KP: About a decade ago I pledged, no matter where I was in my career, to create one short film a year. So, my pure voice can remain center to my artistic life. I’ve made about ten. A few are up on Vimeo. Not all are winners, so some will never see the light of day. But I’m proud of the ones I’ve made public because it shows my evolution as an artist. Now that I have kids, it’s a little harder to justify the expense of making one every year, so my output has slowed down a bit. But I’m eager to jump into another when the timing and money is right.
CH: Final question. One of the reasons I started this artist interview series was to talk with fellow artists, especially the diversified ones, as you put it, about the intersection of mediums, the conversation that can and does take place between different art forms — so I couldn’t agree with you more. I’m curious…you’re in your forties now and exceptionally accomplished in several branches of the arts. It sounds like very little of that journey was planned or even imagined, the result of “artistic winds” as you say. Can you talk about how all those ingredients — the whiskey, the sage, the etcetera — play out every time you go to work (whatever the job is that day)?
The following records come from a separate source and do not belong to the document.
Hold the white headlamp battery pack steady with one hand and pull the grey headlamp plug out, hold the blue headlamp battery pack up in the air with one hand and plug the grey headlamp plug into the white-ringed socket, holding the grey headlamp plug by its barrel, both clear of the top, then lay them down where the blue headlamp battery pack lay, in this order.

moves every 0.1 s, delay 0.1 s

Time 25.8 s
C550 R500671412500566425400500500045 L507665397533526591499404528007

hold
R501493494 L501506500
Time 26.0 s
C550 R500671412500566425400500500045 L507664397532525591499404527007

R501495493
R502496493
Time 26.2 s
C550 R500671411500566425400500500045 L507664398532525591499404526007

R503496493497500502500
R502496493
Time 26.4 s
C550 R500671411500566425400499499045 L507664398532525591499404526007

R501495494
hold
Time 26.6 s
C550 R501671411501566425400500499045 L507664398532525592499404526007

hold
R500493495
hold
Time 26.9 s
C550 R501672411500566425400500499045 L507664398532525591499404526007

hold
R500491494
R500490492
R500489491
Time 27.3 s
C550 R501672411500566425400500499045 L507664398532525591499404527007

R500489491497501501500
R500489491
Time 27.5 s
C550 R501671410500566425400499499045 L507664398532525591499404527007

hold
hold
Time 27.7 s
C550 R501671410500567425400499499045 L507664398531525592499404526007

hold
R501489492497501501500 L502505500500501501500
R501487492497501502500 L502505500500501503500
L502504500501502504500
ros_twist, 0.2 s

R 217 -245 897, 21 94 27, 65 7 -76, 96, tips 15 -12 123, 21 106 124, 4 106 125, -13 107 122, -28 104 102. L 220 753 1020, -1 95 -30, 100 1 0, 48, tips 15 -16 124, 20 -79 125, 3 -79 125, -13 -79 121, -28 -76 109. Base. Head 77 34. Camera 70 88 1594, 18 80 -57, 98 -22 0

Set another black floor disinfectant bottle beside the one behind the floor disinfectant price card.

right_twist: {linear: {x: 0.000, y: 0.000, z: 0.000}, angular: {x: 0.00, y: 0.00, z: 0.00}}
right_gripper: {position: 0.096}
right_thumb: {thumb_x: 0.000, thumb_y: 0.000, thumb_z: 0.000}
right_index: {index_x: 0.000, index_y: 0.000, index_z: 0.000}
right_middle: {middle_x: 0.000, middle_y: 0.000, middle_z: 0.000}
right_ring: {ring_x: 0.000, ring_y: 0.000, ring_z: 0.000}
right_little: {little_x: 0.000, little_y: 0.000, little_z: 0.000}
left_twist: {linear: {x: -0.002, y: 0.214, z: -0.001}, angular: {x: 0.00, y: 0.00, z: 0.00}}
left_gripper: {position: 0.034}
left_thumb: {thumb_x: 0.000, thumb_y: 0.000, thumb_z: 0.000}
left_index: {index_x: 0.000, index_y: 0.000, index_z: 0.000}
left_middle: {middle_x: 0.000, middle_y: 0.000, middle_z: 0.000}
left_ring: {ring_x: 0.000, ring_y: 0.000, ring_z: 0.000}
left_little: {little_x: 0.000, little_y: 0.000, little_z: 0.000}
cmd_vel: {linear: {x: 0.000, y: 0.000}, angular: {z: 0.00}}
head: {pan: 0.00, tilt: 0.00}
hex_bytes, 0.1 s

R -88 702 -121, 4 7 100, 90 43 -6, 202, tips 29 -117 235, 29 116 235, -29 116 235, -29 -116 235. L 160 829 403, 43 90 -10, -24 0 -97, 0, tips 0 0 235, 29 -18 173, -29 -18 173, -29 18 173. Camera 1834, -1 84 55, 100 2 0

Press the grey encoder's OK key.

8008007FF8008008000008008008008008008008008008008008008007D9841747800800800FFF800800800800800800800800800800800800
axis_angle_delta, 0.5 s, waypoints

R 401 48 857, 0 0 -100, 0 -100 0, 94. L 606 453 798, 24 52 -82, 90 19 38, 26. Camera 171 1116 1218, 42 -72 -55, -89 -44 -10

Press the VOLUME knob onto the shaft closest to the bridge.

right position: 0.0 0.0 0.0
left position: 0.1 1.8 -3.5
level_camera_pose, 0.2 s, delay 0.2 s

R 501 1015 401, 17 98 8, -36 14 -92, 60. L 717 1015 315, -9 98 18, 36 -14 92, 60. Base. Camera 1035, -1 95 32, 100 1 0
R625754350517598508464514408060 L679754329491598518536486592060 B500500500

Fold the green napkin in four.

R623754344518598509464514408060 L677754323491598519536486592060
KP: Every job I approach I go back to a simple idea: what is the story, and how do I find myself in it? It’s just that simple. Because finding what impassions you, what drives you, what makes the hairs on the back of your neck stand up, is the work of an artist. The great set designer and teacher Ming Cho Lee, God rest his soul, taught a guest class at NYU while I was there. He said — and I’ll never forget it — “Rally for stories that are so important to you, you cannot die without telling.” Every story that’s told, someone couldn’t die without telling, and it’s my job to either help tell that story, create that story, or be that story. And I truly can’t think of a better way to make a living.